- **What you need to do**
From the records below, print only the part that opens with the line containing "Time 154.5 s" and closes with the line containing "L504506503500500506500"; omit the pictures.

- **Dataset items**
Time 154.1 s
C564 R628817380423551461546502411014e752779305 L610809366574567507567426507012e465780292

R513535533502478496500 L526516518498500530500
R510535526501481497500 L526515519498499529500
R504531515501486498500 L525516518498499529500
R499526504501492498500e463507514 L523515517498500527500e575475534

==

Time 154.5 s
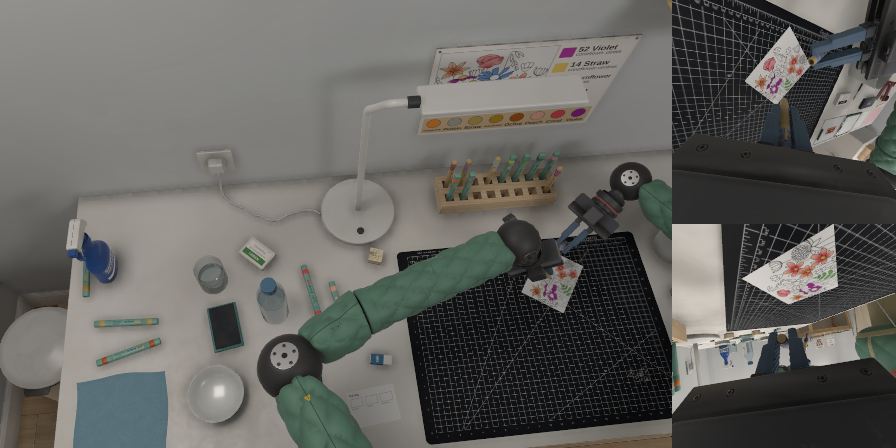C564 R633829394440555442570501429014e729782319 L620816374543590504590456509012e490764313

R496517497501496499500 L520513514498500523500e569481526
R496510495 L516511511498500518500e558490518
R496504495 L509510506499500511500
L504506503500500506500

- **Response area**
Time 154.5 s
C564 R633829394440555442570501429014e729782319 L620816374543590504590456509012e490764313

R496517497501496499500 L520513514498500523500e569481526
R496510495 L516511511498500518500e558490518
R496504495 L509510506499500511500
L504506503500500506500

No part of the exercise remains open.